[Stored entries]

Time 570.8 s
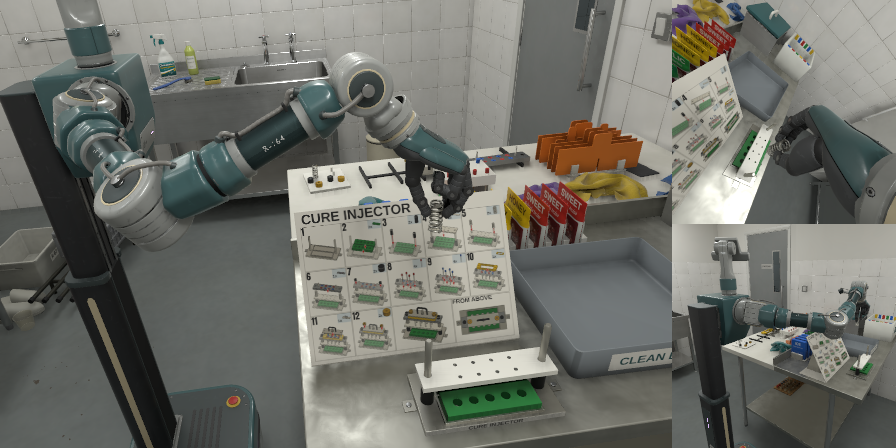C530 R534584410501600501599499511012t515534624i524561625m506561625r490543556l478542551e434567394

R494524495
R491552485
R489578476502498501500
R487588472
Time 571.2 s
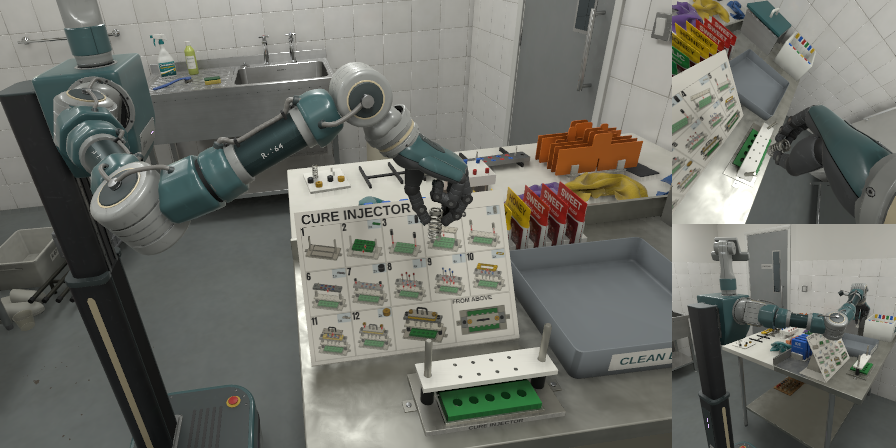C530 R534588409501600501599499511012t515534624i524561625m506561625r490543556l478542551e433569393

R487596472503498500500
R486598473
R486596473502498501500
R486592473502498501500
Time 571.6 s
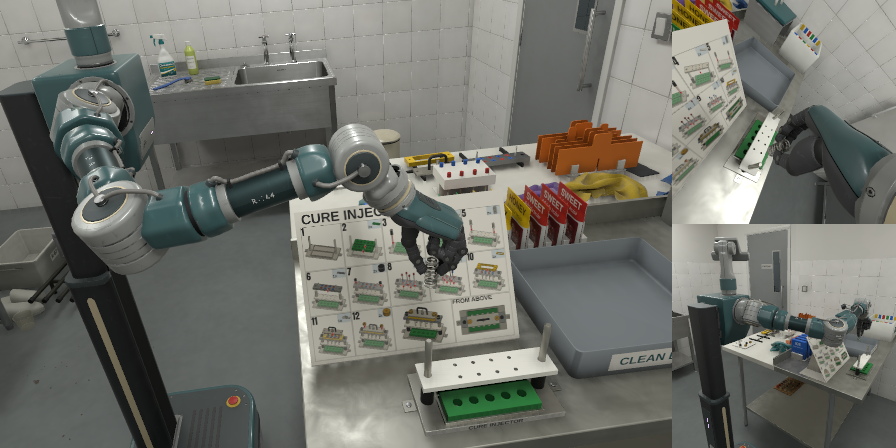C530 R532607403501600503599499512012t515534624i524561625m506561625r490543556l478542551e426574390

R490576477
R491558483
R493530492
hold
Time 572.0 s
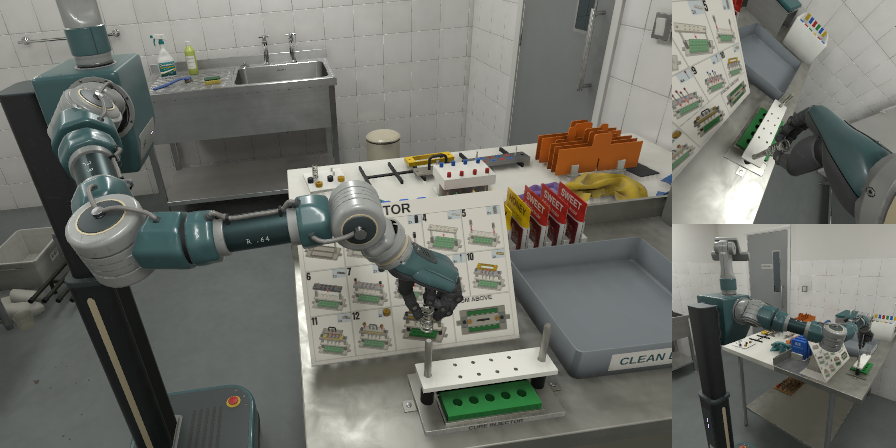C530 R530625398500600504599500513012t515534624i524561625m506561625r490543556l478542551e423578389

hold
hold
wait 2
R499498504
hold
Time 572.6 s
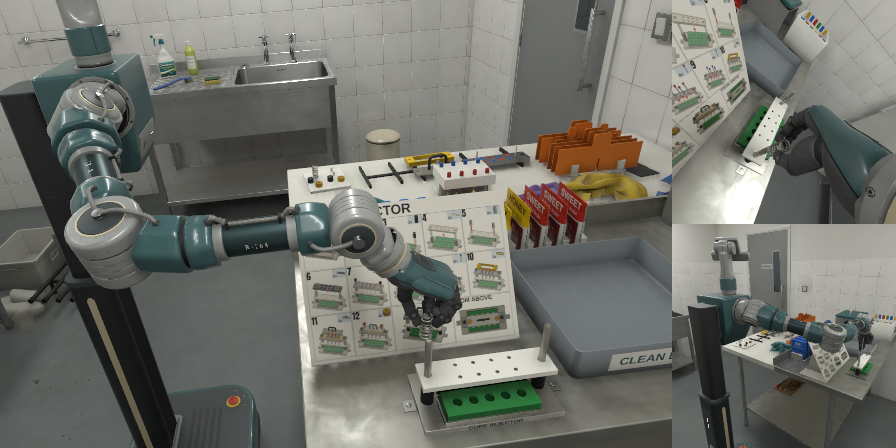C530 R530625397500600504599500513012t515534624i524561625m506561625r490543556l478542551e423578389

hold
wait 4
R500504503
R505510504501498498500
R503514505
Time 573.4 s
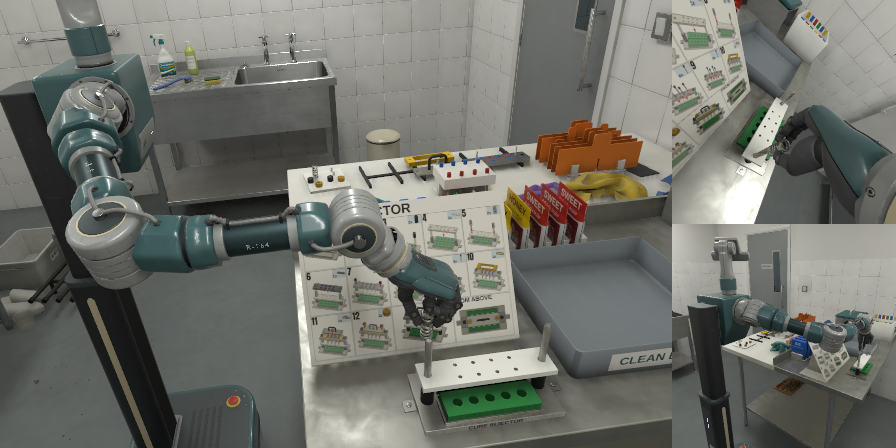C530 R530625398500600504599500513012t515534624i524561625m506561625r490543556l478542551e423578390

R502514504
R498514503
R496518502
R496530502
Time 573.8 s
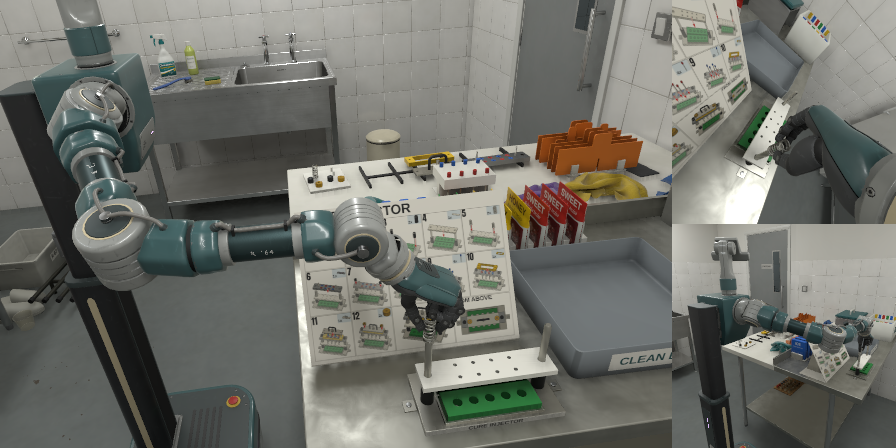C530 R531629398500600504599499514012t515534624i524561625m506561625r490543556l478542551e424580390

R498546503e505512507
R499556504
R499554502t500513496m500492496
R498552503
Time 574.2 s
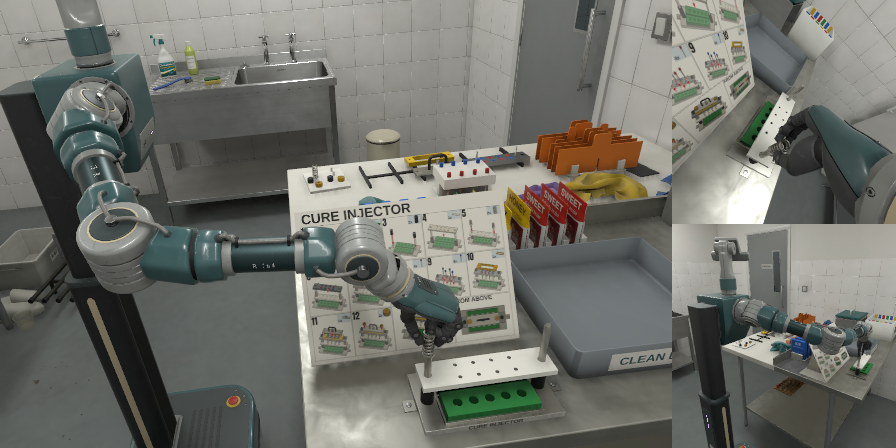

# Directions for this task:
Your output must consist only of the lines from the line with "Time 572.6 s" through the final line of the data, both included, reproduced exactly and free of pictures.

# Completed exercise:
Time 572.6 s
C530 R530625397500600504599500513012t515534624i524561625m506561625r490543556l478542551e423578389

hold
wait 4
R500504503
R505510504501498498500
R503514505
Time 573.4 s
C530 R530625398500600504599500513012t515534624i524561625m506561625r490543556l478542551e423578390

R502514504
R498514503
R496518502
R496530502
Time 573.8 s
C530 R531629398500600504599499514012t515534624i524561625m506561625r490543556l478542551e424580390

R498546503e505512507
R499556504
R499554502t500513496m500492496
R498552503
Time 574.2 s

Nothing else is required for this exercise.